軽量なろうリーダー

作品タイトル不明

王都ソフィアに到着

国境の辺境伯の歓迎式典から、何とはなくソニア王国って大袈裟だなぁと感じていたけど、そこから王都ソフィアまでの旅でうんざりした。

「もうご馳走は食べられないわ」

馬車の中は、私とシャーロット女官とメアリーだけなので、マーガレット王女もつい愚痴が出る。

「皆様、歓迎して下さっているのでしょう」としか応えようがない。

私は、本当にエバの料理が恋しい! だって、ソニア王国の料理は、ソースが凝っていて美味しいのだけど……胃が重たいんだ。

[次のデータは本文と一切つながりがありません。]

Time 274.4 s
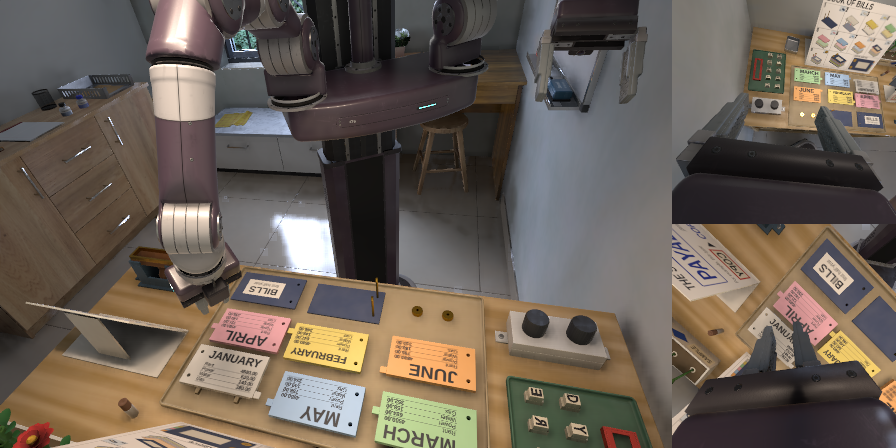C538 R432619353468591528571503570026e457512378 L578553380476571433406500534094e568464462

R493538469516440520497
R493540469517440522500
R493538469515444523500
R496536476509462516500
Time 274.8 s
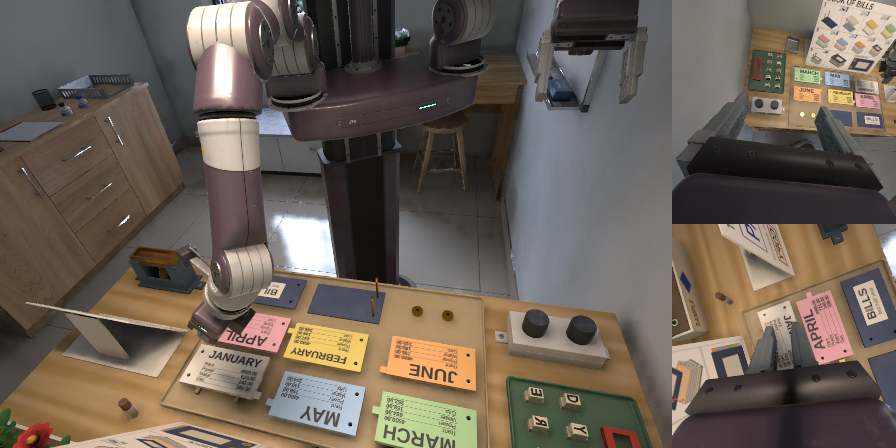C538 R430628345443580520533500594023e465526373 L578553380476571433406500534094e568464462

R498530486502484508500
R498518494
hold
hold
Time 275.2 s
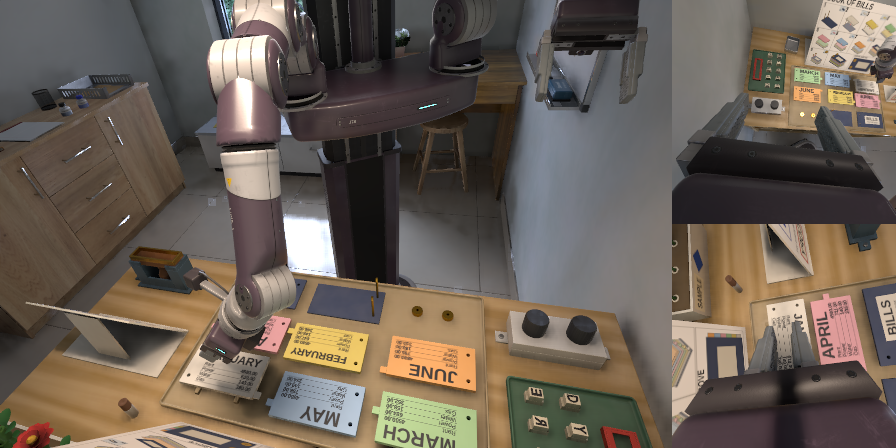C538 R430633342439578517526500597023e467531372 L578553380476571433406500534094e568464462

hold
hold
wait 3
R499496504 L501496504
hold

スイーツは、前のローレンス王国の砂糖ジャリジャリではないけど、割と同じ感じ。プチケーキ、バラエティは色々だけど、エバみたいにはいかない。

贅沢に慣れるのって早いね。薄いハムに薄いスープ、色がついただけのお茶。スイーツなんて、とんでもない! 食べ物に苦労するほど貧乏だったのに。

「明日には、王都ソフィアに着きます。大使館では、ローレンス王国の料理が提供されるでしょう」

シャーロット女官が、旅のスケジュールをマーガレット王女に伝える。

大使館には、エバが指導した王宮料理人が既に派遣されている。私的には、お粥が食べたい気分だ。

これまでの歓迎の昼食会、晩餐会で、重いソースに胃がまいっているんだよね。

それは、ゲイツ様も同じなのか、真剣に 天狼星(シリウス) に餌を分けて欲しいと交渉して、ベネッセ侯爵夫人に叱られていた。

「こちらで狩りに行くのだから、新鮮な肉が手に入りますよ」とか 天狼星(シリウス) に余計な事を言わないで欲しい。

「ワン! ワンワンワン!」『狩りか! ワイバーンが美味しい!』

ソニア王国にワイバーンを連れて来たりしたら、絶対に駄目だ!

「 天狼星(シリウス) 、魔物と遊んでは絶対に駄目よ!」

馬車で言い聞かせたけど、どこまで理解してくれているのか不安。

王都の手前からは、そこの接待してくれた貴族達も連なって馬車で向かう。

つまり、ぞろぞろと馬車が連なっているし、護衛の騎士達もいっぱい。

本当に行列がゆっくりと進んでいる。

「 馬の王(メアラス) や 金の鬣(グルファクシ) が我慢できるかしら?」

馬車の中でも、のろのろと進むのにイラッとしちゃうぐらいなのに、爆走するのが好きな 馬の王(メアラス) は大丈夫かな?

「もうすぐソフィアが見えて来ます。大使館で、少し休憩したら王宮へ行かないといけません」

シャルル陛下に謁見して、歓迎のお食事会だ。

のろのろの旅だったけど、新年会の五日前に到着できたのは良かった。

「それにしても、 天狼星(シリウス) を連れて行って宜しいのでしょうか?」

この一行に 天狼星(シリウス) がいるのは、報告されている。シャルル陛下がフェンリルを見てみたいと言われたとか……。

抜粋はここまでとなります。